As described above, according to this embodiment, since the graphic element is divided into each band to generate the vector data, the area in which one vector data is expanded into the bitmap is always one band. Limited to within. Therefore, it is possible to prevent the execution of unnecessary expansion processing and improve the processing speed without changing the software of the graphic processor.

FIG. 6 is a diagram for explaining the second embodiment of the present invention, and is a schematic diagram for explaining the embodiment in the case of performing the arc processing for shaping the line end portion. In this embodiment, assuming that the line width of the straight line 20 which is a graphic element is W, the dividing lines shown by the dotted line in the drawing for dividing the straight line 20 are the first, second, and
W / 2 from the boundary with the succeeding band in the third band
However, the positions are set to the positions y2 ', y3', and y4 'in front. That is, when the arc processing is performed on the line end portion, an arc having a radius of W / 2 is drawn at the position of the line end portion, so that the end portion of the actually drawn area is W more than the line end position. It projects by / 2. Therefore, if the end points of the line are located in the area between the line preceding by W / 2 from the boundary of each band and the boundary line of the band, when the line is divided by the boundary line, it is drawn by arc processing. The part that should be played will fall on the next band, so that part will be missing. Therefore, if the division is performed at the position shown by the dotted line in FIG. 6, such a problem of the missing line end does not occur. In this embodiment, the bitmap expansion process covers two bands, but it is clear that the processing speed is significantly improved as compared with the conventional case where the entire region is covered. From these facts, according to the present system, the processing speed of bitmap expansion can be significantly improved as compared with the conventional system.
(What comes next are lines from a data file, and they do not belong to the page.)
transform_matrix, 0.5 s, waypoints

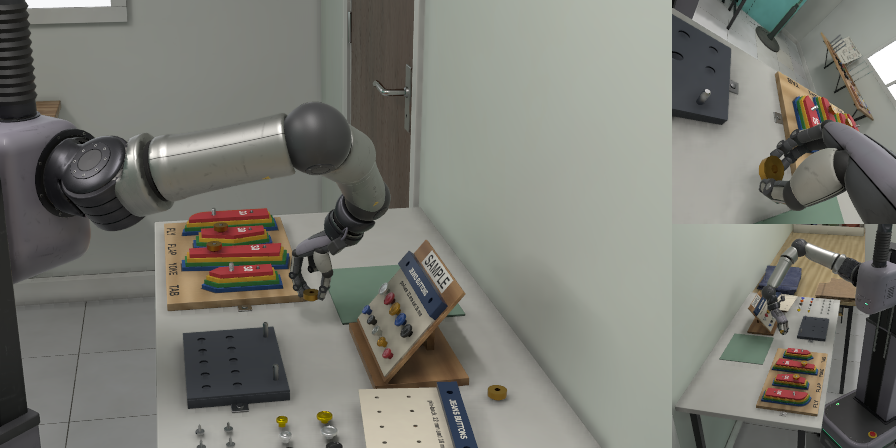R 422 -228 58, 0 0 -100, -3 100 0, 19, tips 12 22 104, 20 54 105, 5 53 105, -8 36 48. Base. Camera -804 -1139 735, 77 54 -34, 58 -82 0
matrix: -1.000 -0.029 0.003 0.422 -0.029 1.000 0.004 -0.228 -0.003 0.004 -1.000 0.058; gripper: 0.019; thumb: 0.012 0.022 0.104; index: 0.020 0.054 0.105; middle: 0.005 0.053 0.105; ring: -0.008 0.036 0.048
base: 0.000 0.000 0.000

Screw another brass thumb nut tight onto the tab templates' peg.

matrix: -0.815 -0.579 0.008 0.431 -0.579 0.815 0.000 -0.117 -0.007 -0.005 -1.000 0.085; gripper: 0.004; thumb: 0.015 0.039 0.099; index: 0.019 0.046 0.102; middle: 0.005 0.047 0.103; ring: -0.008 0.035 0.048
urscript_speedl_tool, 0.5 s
The present invention is not limited to the above embodiment, and the position of the dividing line, the number of divisions, etc. can be set arbitrarily.

[0015]

As described above, according to the present invention,
Prior to expanding to bitmap data, each graphic element is divided by one or more specific dividing lines, and vector data is generated for each divided element, so the expansion area of the graphic element is reduced and The processing speed of expansion can be greatly improved.
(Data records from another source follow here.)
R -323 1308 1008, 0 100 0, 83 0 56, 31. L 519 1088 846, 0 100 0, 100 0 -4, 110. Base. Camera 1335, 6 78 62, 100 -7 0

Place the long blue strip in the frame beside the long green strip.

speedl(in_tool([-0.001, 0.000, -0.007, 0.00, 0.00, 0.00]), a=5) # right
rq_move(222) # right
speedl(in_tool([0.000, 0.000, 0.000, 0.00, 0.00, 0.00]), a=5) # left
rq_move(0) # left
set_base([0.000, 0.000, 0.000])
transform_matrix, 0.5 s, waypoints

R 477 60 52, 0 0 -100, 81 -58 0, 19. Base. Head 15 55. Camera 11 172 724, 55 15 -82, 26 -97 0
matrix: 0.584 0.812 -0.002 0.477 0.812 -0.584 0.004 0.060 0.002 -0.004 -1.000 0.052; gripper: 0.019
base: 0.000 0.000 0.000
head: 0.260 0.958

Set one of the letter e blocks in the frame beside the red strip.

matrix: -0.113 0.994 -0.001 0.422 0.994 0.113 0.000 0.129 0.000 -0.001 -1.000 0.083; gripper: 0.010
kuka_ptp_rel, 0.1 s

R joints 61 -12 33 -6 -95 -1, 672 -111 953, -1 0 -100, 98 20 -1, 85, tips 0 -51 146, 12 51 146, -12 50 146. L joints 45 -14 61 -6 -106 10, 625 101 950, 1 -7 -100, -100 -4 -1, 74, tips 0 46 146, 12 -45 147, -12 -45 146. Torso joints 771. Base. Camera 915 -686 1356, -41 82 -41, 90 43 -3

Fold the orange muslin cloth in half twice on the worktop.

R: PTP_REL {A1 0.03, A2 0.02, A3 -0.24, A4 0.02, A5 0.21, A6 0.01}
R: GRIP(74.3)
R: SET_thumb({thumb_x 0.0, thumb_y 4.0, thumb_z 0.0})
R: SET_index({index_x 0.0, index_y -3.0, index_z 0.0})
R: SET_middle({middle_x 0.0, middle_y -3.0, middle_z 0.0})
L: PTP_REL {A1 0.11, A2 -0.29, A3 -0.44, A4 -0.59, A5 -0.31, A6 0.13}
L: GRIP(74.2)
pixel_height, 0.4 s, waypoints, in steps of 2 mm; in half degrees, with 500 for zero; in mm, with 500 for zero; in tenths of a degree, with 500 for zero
[Brief description of drawings]

FIG. 1 is a functional block diagram of a bitmap expansion system according to a first embodiment of the present invention.

FIG. 2 is a schematic diagram showing a plotter command input to the system.
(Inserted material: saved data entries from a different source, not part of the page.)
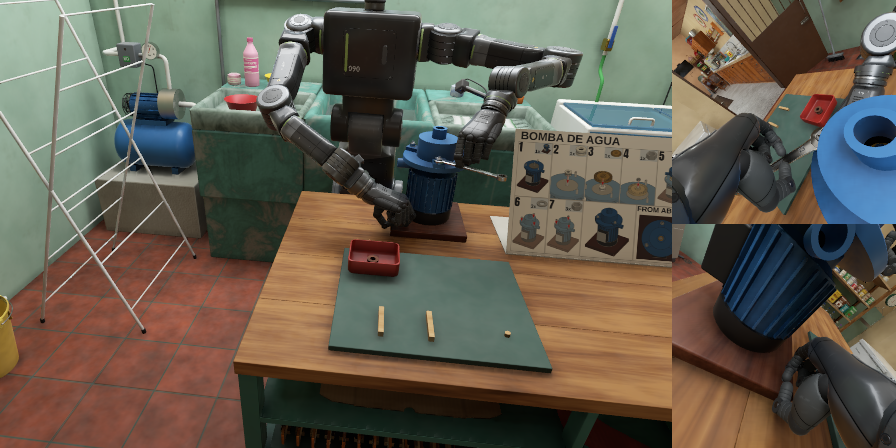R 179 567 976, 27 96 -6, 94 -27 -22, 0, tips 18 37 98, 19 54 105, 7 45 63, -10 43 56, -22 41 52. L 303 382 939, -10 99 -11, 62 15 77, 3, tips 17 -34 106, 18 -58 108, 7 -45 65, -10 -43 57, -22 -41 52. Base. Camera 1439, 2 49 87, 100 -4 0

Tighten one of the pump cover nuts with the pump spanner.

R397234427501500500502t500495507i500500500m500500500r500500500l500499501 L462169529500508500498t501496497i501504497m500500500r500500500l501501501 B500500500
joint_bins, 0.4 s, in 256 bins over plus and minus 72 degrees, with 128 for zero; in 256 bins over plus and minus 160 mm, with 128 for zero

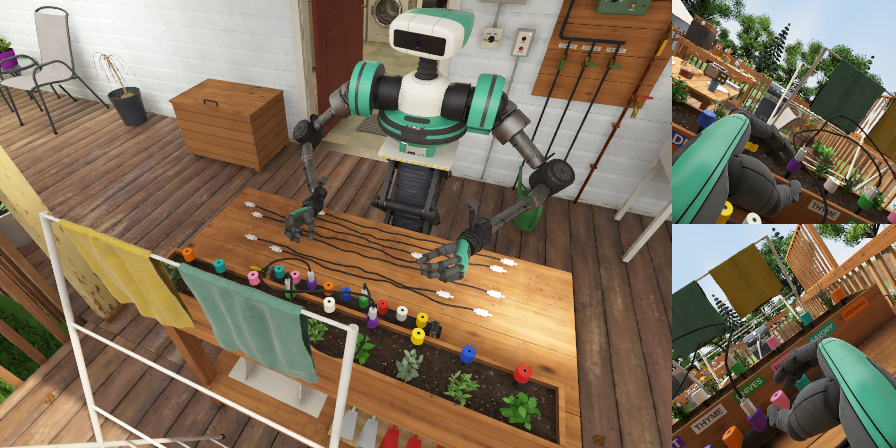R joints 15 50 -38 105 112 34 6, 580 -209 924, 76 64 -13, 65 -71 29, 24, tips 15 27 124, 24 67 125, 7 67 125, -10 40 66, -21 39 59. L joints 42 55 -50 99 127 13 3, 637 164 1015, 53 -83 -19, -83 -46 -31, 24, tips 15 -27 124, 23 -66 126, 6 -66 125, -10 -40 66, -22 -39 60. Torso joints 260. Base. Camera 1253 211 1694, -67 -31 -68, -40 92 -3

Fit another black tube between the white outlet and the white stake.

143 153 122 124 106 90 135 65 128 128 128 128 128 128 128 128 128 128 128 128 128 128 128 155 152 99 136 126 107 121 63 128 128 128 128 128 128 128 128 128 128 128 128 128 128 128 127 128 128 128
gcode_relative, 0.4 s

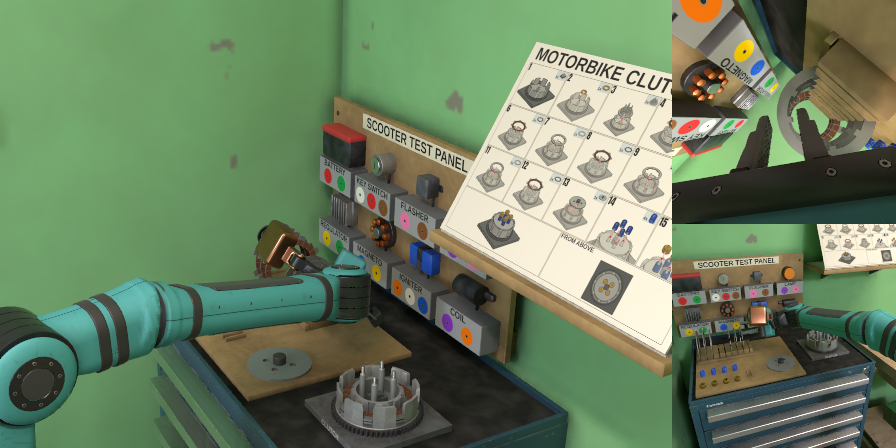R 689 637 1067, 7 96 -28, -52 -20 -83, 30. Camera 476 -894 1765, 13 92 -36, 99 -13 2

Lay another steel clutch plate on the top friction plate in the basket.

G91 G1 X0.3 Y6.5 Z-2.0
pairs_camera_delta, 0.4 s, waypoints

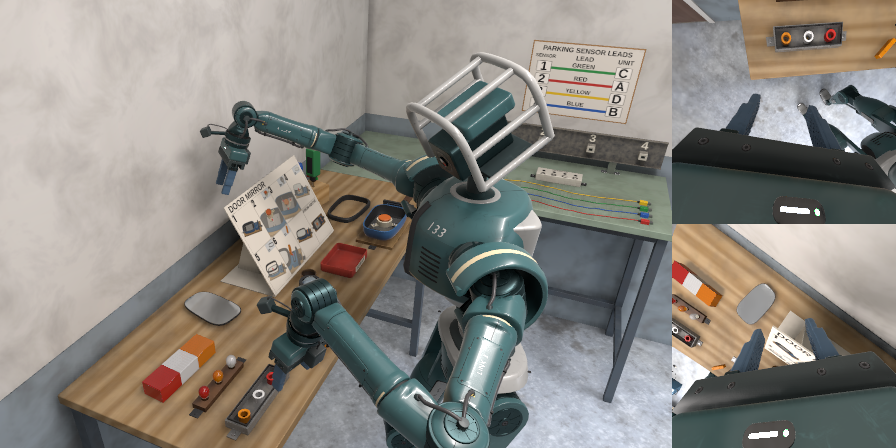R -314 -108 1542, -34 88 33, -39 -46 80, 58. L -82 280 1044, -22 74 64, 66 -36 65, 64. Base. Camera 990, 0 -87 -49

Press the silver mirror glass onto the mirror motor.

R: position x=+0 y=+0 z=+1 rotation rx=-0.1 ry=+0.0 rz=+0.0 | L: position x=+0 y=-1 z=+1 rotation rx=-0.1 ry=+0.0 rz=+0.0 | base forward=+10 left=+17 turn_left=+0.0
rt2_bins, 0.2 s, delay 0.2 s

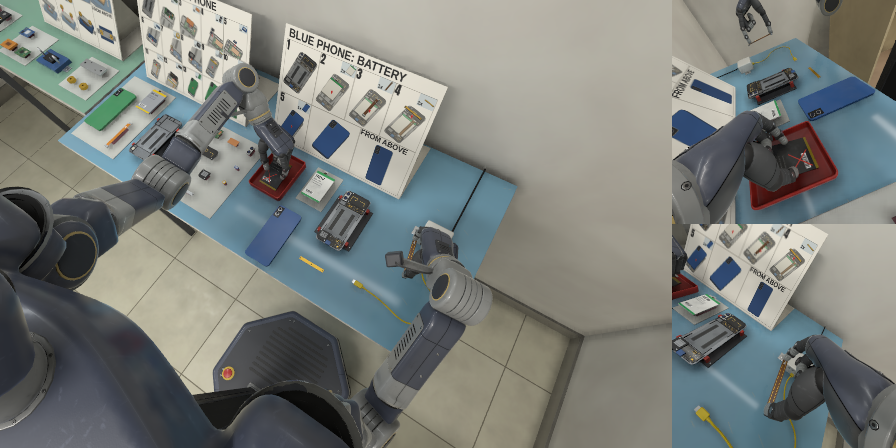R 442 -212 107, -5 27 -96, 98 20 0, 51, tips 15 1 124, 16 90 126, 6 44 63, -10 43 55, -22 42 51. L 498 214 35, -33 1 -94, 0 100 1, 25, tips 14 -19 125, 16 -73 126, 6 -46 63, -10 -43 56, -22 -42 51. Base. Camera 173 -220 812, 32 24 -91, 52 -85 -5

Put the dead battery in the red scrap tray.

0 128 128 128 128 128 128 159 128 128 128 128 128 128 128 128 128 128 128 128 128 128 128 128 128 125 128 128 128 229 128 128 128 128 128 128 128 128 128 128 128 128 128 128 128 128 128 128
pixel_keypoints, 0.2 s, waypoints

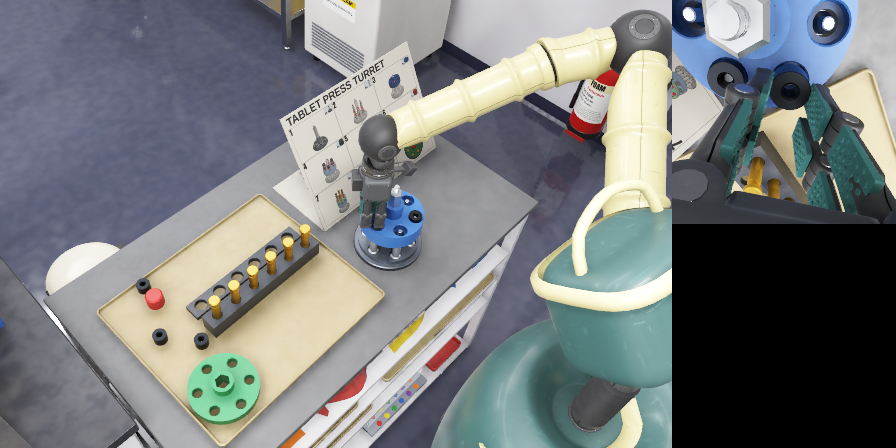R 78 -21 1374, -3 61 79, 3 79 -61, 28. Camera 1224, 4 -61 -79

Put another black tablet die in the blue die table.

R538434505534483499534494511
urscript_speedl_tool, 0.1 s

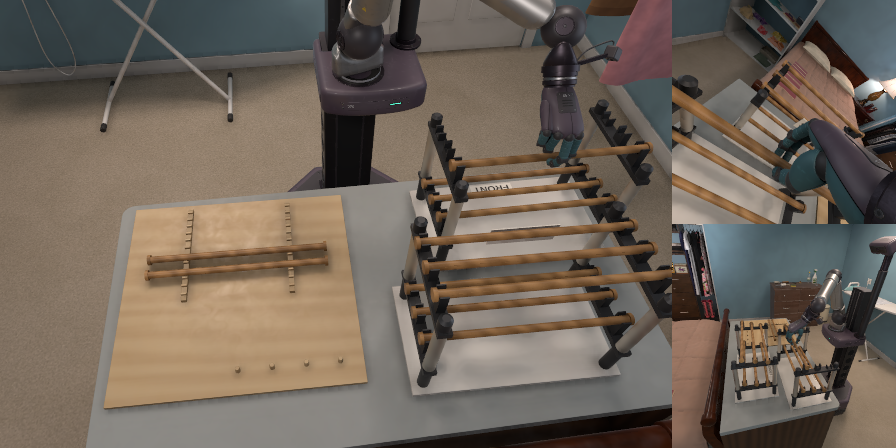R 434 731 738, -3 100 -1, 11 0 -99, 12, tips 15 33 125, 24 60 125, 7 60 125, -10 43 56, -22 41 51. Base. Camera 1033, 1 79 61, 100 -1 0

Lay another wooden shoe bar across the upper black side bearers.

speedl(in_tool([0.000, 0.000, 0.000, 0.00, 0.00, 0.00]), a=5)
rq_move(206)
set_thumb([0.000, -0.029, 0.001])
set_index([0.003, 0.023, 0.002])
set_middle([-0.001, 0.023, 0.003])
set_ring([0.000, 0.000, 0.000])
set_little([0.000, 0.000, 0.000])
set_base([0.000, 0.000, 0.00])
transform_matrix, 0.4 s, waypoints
FIG. 3 is a flowchart showing a vector data conversion process in the system.

FIG. 4 is a schematic diagram showing division positions of graphic elements in the system.

FIG. 5 is a schematic diagram showing how vector data is divided in the same system.

FIG. 6 is a schematic diagram showing division positions of graphic elements in the bitmap expansion system according to the second example of the present invention.

[Explanation of symbols]

1 ... Interface circuit, 2 ... Input data buffer,
3 ... Command analysis unit, 4 ... Vector data conversion unit, 4a ...
Vector division unit, 5 ... Vector data buffer, 6 ... Bit map expansion unit, 7 ... Bit map memory.

Claims (2)

[Claims] 1. A bitmap expansion method in which image information corresponding to one drawing is divided into a plurality of bands, and vector data of graphic elements is expanded into bitmap data for each band, wherein each graphic element Is divided by a specific one or a plurality of dividing lines, vector data is generated for each of the divided graphic elements, and the vector data is expanded into bitmap data. .. 2. When the total number of the bands is N and the line width of the graphic element is W, the dividing line of the graphic element is a boundary line between the second band and the succeeding band in the (N-1) th band. 2. The bitmap expansion method according to claim 1, wherein the divided graphic elements are set to the front side from W / 2 to W / 2, and each of the divided graphic elements extends over two bands.